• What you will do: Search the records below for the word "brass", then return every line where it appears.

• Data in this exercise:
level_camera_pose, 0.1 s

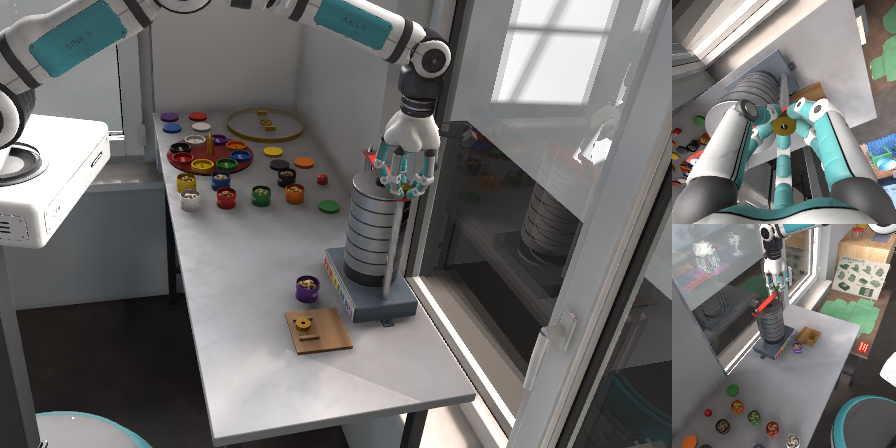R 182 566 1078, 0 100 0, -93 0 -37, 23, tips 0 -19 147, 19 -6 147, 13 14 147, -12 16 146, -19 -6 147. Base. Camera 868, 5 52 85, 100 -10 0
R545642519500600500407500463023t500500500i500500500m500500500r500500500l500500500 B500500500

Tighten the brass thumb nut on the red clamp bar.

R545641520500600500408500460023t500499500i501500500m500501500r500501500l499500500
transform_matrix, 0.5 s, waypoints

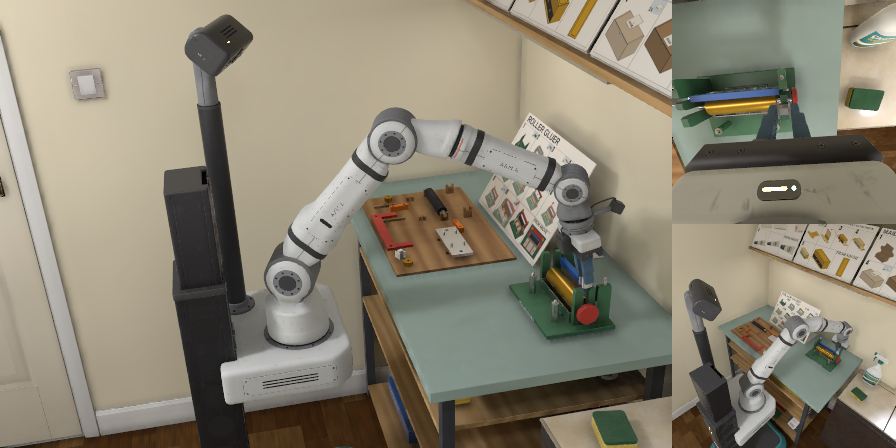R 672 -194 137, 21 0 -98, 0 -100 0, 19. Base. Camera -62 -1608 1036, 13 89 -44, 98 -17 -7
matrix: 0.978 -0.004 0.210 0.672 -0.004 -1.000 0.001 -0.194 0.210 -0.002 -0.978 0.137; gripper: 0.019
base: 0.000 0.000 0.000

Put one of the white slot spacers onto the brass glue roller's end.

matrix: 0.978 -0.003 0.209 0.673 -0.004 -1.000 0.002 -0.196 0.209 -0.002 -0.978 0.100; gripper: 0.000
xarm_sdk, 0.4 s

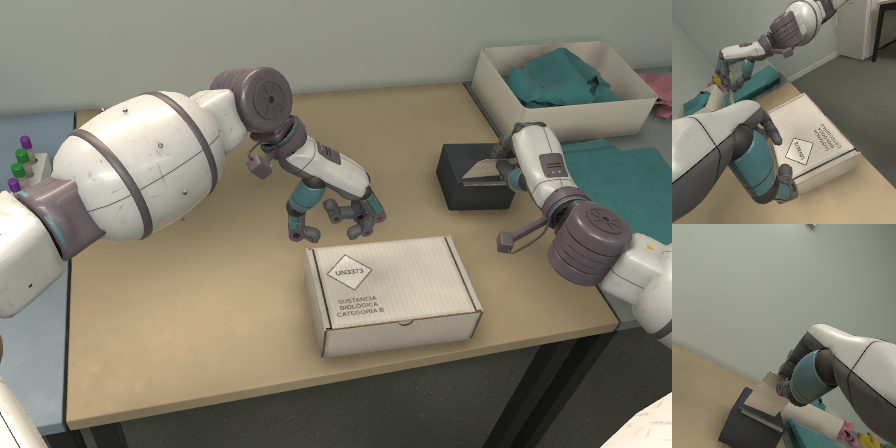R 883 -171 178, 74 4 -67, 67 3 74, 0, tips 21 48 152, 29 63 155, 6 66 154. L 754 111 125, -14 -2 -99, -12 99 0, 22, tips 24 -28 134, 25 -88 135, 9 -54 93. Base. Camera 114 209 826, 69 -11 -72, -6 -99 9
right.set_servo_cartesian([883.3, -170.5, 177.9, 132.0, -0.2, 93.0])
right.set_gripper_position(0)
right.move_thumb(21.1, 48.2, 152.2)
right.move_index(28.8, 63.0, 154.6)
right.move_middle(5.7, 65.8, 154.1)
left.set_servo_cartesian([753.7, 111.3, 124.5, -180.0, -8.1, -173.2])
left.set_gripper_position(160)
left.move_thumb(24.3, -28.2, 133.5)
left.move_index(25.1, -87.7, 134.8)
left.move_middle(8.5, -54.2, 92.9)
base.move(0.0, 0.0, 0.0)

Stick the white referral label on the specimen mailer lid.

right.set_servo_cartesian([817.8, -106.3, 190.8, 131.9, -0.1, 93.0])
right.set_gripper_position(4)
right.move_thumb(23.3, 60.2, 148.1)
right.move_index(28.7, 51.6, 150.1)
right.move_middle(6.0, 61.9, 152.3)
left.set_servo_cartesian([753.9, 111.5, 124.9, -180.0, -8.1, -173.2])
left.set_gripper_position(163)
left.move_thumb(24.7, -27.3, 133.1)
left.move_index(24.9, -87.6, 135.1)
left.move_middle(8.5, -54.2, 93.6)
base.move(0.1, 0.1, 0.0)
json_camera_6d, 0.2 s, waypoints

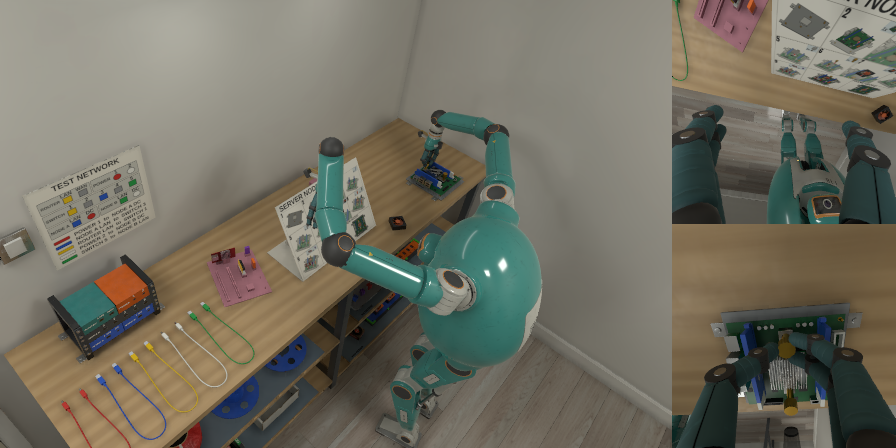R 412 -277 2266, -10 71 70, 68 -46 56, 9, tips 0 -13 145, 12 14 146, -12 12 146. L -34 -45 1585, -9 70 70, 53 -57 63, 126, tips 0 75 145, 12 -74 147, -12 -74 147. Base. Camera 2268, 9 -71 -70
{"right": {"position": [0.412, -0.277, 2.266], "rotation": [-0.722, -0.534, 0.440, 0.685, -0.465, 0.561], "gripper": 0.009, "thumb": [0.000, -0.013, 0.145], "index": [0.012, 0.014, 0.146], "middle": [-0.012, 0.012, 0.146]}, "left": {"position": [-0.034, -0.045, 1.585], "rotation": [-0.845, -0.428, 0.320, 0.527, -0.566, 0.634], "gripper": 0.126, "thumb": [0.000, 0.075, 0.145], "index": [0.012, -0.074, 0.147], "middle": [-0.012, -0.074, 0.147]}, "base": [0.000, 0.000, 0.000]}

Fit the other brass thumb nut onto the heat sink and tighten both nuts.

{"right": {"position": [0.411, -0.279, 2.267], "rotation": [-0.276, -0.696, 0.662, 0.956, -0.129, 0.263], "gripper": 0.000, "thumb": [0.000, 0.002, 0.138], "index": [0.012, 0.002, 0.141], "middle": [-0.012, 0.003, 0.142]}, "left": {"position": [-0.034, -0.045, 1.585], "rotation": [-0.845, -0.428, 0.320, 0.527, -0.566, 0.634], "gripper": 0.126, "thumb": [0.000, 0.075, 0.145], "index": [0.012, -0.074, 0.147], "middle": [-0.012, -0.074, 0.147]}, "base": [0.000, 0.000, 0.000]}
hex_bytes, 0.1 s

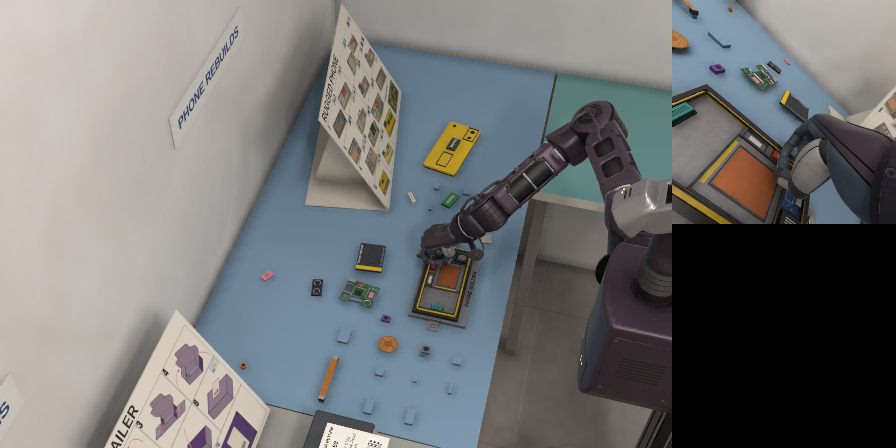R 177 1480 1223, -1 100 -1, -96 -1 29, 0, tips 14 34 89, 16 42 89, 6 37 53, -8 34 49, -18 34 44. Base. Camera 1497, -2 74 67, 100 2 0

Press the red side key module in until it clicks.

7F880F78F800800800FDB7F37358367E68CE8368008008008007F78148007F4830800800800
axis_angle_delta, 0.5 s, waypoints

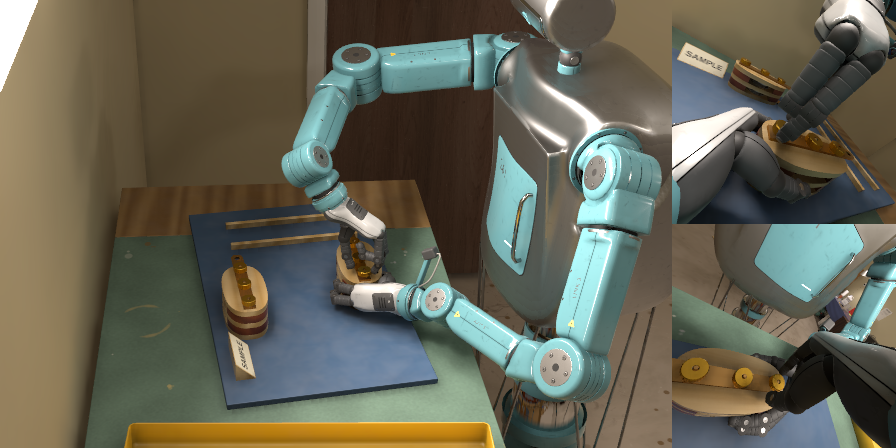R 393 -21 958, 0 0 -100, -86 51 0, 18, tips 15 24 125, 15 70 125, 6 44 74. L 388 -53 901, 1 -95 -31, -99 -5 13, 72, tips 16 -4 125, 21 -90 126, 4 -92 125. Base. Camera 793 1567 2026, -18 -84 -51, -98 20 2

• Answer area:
Tighten the brass thumb nut on the red clamp bar.
Put one of the white slot spacers onto the brass glue roller's end.
Fit the other brass thumb nut onto the heat sink and tighten both nuts.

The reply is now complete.